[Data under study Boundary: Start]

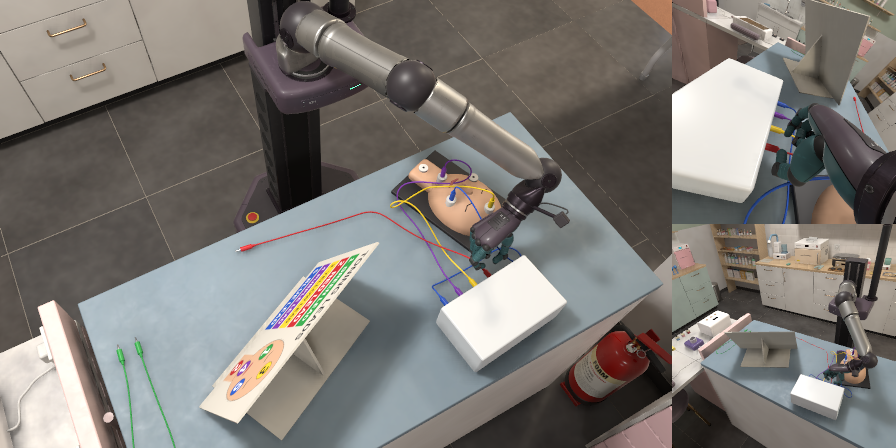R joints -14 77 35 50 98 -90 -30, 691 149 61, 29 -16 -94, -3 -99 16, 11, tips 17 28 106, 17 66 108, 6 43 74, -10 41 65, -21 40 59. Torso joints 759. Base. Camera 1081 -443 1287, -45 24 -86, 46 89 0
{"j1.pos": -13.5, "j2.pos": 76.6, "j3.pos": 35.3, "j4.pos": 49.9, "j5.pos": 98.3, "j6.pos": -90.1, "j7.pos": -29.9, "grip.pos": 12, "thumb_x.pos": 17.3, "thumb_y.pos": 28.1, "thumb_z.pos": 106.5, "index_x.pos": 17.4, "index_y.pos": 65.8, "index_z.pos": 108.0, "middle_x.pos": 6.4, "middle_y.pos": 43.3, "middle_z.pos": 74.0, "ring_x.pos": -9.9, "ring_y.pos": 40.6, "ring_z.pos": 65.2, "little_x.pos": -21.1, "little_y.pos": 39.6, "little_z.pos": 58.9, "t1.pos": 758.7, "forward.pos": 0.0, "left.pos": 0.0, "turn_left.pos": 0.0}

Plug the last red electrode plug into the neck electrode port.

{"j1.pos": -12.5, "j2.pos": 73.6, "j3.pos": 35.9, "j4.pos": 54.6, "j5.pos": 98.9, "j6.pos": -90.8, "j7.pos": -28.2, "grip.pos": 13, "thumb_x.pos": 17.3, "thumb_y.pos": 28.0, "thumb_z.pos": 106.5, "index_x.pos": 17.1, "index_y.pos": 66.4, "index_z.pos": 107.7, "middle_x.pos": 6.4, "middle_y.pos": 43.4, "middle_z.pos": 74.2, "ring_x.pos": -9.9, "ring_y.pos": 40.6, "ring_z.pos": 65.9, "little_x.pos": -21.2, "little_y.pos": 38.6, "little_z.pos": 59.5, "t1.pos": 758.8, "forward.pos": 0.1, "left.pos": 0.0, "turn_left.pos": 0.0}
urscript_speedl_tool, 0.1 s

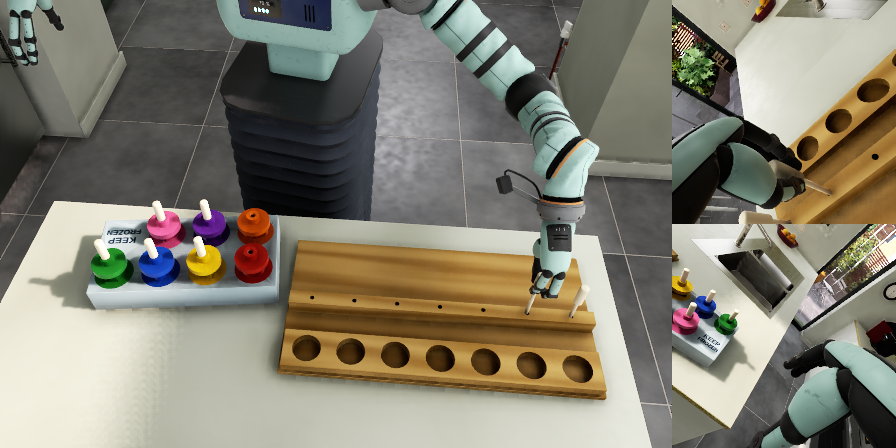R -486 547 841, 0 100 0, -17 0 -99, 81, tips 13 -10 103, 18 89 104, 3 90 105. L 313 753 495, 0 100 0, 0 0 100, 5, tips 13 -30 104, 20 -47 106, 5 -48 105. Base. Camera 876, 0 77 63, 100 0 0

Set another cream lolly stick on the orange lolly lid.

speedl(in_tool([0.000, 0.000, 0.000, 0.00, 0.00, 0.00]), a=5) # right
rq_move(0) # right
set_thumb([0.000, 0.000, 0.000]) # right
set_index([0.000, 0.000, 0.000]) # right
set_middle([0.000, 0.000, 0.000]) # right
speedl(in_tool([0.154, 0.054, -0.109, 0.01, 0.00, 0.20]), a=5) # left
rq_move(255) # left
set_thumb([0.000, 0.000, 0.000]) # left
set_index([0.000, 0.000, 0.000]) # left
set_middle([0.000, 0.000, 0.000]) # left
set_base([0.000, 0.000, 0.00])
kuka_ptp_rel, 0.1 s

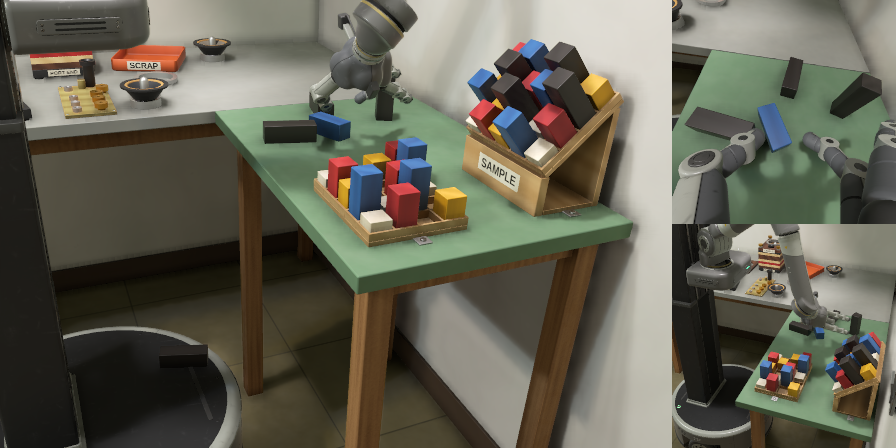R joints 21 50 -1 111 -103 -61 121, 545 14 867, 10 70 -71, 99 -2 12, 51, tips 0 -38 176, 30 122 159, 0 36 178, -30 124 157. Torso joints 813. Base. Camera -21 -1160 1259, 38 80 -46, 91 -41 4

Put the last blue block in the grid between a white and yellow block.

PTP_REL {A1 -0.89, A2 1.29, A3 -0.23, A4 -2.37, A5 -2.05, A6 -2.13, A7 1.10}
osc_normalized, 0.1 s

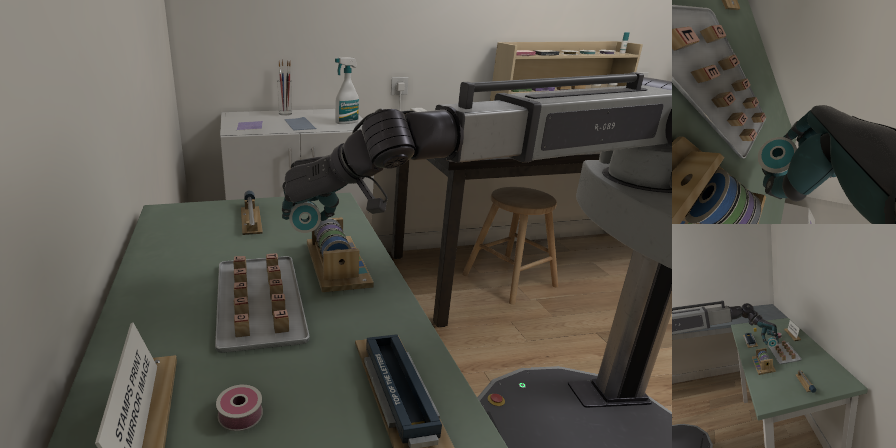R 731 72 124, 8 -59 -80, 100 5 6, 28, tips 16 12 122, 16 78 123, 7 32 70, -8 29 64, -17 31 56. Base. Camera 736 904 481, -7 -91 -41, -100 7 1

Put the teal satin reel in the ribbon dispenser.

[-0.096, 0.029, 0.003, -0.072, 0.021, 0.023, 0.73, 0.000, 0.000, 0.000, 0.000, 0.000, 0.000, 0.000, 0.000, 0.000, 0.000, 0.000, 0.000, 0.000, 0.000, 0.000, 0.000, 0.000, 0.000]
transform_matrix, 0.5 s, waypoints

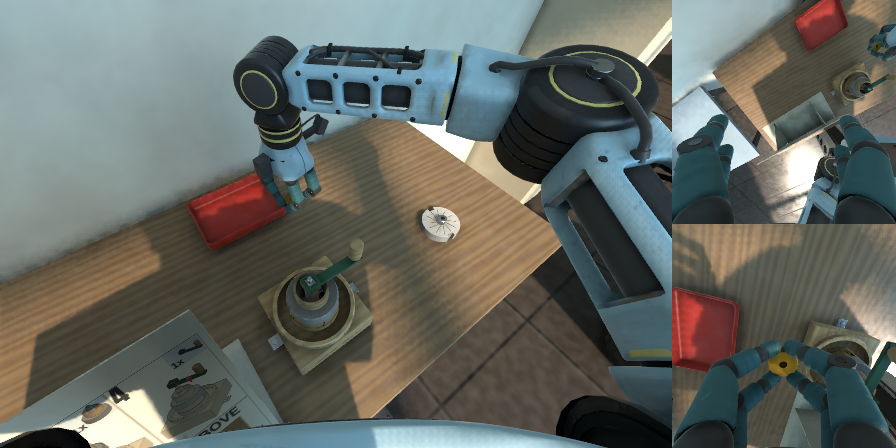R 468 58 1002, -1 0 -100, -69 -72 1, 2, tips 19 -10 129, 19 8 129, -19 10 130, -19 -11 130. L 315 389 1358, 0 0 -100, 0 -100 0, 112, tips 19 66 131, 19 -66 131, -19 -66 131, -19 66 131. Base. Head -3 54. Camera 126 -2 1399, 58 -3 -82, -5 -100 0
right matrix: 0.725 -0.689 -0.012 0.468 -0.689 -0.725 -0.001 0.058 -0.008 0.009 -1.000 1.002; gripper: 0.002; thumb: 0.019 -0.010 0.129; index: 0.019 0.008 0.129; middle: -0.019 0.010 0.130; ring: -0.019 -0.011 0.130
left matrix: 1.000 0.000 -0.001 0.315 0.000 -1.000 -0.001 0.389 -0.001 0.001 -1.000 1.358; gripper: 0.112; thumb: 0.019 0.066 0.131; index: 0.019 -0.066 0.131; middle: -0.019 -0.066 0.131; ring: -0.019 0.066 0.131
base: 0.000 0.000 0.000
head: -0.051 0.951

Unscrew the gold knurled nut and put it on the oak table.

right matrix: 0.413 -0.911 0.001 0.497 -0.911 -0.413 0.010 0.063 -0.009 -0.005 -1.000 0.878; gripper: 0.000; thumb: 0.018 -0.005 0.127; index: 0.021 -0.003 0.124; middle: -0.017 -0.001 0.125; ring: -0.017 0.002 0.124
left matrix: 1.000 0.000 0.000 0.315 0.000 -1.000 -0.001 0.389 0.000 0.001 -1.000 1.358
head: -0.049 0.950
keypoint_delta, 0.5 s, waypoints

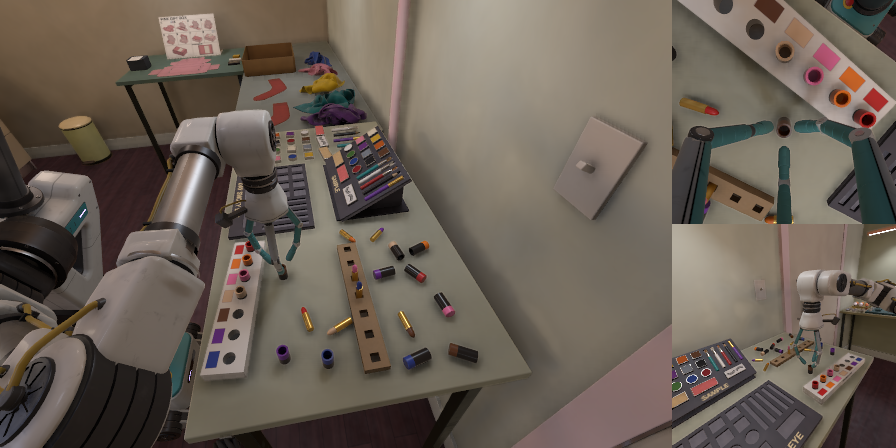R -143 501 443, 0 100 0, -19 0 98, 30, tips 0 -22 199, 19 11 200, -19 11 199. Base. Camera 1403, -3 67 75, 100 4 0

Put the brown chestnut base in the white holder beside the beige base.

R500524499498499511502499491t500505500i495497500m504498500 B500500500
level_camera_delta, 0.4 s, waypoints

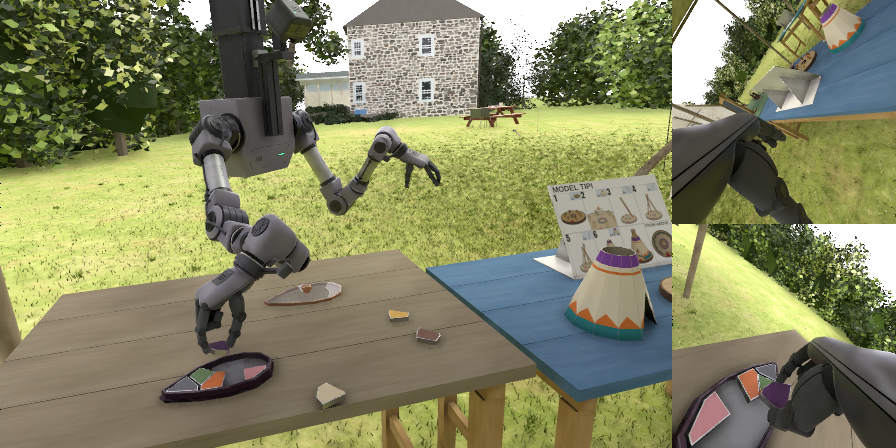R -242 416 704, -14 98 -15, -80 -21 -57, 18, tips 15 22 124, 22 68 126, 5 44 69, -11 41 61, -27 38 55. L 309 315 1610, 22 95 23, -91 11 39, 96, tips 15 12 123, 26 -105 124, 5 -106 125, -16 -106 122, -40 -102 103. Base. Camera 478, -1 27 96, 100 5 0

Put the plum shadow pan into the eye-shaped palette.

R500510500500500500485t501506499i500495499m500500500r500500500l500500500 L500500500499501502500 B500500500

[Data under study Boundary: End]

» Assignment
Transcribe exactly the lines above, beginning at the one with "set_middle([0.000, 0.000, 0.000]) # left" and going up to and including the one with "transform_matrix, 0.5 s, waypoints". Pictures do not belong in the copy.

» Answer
set_middle([0.000, 0.000, 0.000]) # left
set_base([0.000, 0.000, 0.00])
kuka_ptp_rel, 0.1 s

R joints 21 50 -1 111 -103 -61 121, 545 14 867, 10 70 -71, 99 -2 12, 51, tips 0 -38 176, 30 122 159, 0 36 178, -30 124 157. Torso joints 813. Base. Camera -21 -1160 1259, 38 80 -46, 91 -41 4

Put the last blue block in the grid between a white and yellow block.

PTP_REL {A1 -0.89, A2 1.29, A3 -0.23, A4 -2.37, A5 -2.05, A6 -2.13, A7 1.10}
osc_normalized, 0.1 s

R 731 72 124, 8 -59 -80, 100 5 6, 28, tips 16 12 122, 16 78 123, 7 32 70, -8 29 64, -17 31 56. Base. Camera 736 904 481, -7 -91 -41, -100 7 1

Put the teal satin reel in the ribbon dispenser.

[-0.096, 0.029, 0.003, -0.072, 0.021, 0.023, 0.73, 0.000, 0.000, 0.000, 0.000, 0.000, 0.000, 0.000, 0.000, 0.000, 0.000, 0.000, 0.000, 0.000, 0.000, 0.000, 0.000, 0.000, 0.000]
transform_matrix, 0.5 s, waypoints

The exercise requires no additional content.